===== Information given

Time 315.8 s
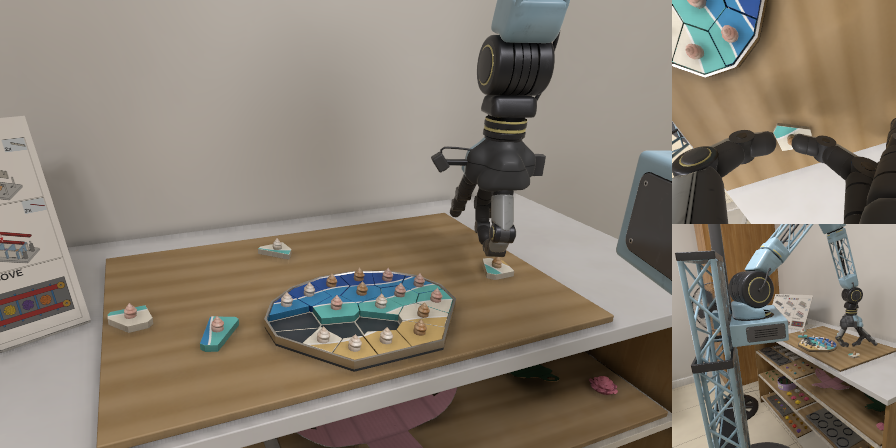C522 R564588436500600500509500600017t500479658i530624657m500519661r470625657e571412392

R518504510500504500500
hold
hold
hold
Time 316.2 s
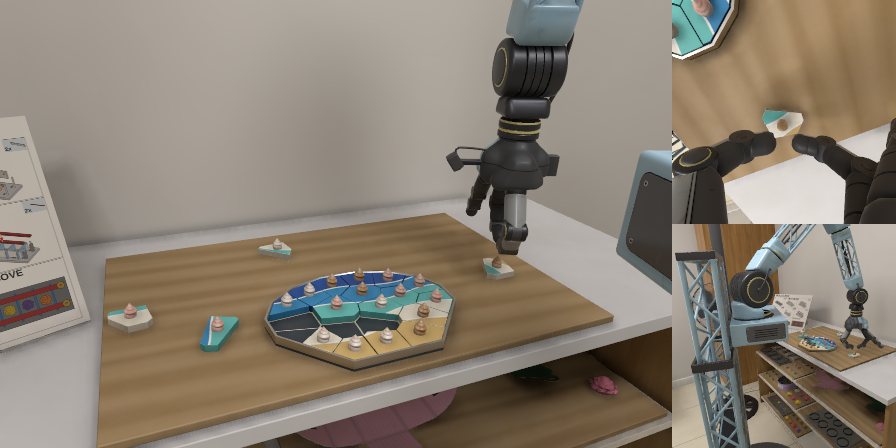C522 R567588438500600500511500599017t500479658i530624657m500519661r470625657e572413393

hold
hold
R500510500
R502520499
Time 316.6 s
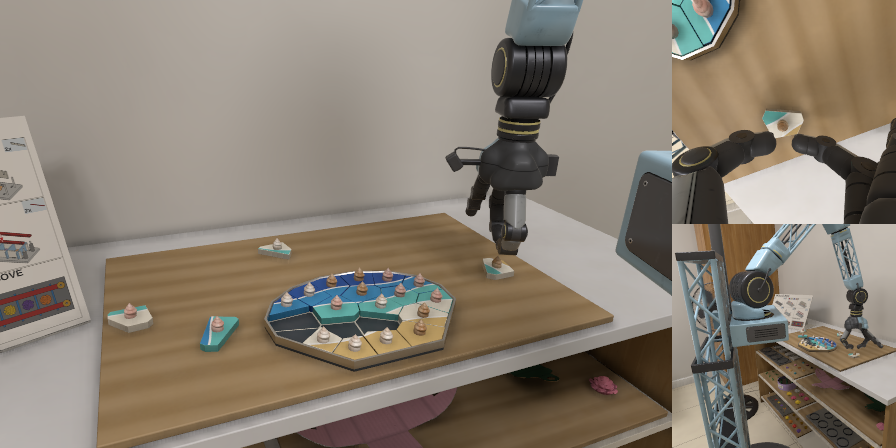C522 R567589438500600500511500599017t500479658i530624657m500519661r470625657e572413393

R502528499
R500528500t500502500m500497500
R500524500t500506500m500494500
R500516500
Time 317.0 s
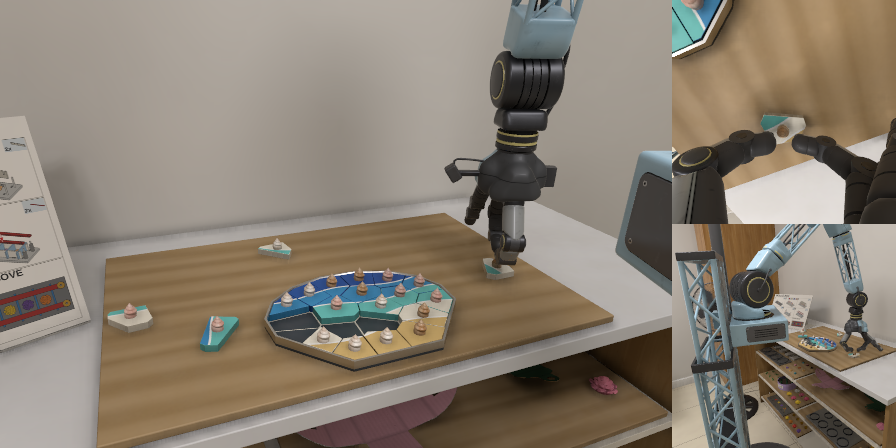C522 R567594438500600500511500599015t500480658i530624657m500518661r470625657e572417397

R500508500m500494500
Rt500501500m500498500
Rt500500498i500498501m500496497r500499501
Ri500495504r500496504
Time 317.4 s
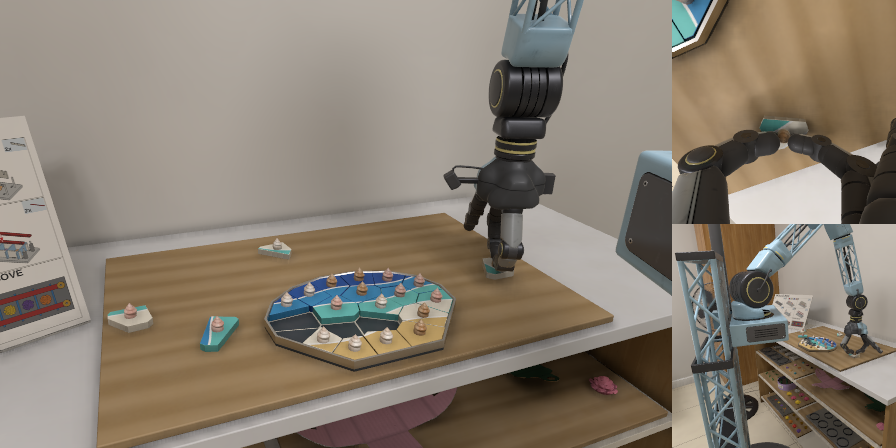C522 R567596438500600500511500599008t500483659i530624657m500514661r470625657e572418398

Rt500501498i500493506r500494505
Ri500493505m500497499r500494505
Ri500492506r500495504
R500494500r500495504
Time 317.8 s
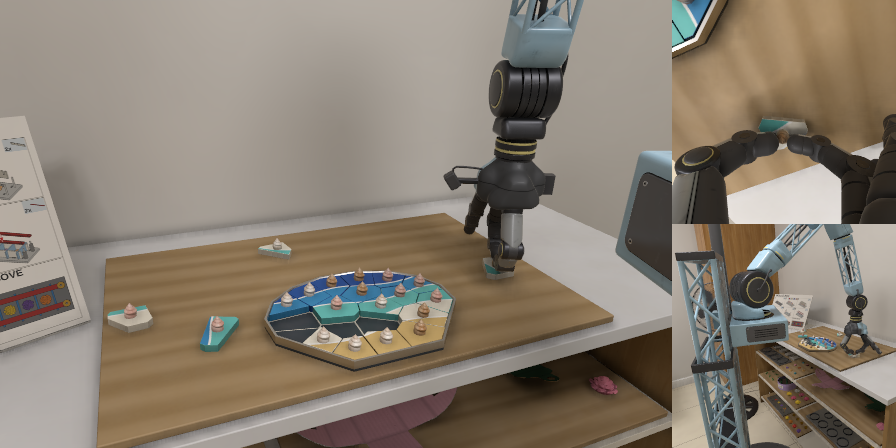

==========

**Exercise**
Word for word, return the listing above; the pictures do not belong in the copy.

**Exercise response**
Time 315.8 s
C522 R564588436500600500509500600017t500479658i530624657m500519661r470625657e571412392

R518504510500504500500
hold
hold
hold
Time 316.2 s
C522 R567588438500600500511500599017t500479658i530624657m500519661r470625657e572413393

hold
hold
R500510500
R502520499
Time 316.6 s
C522 R567589438500600500511500599017t500479658i530624657m500519661r470625657e572413393

R502528499
R500528500t500502500m500497500
R500524500t500506500m500494500
R500516500
Time 317.0 s
C522 R567594438500600500511500599015t500480658i530624657m500518661r470625657e572417397

R500508500m500494500
Rt500501500m500498500
Rt500500498i500498501m500496497r500499501
Ri500495504r500496504
Time 317.4 s
C522 R567596438500600500511500599008t500483659i530624657m500514661r470625657e572418398

Rt500501498i500493506r500494505
Ri500493505m500497499r500494505
Ri500492506r500495504
R500494500r500495504
Time 317.8 s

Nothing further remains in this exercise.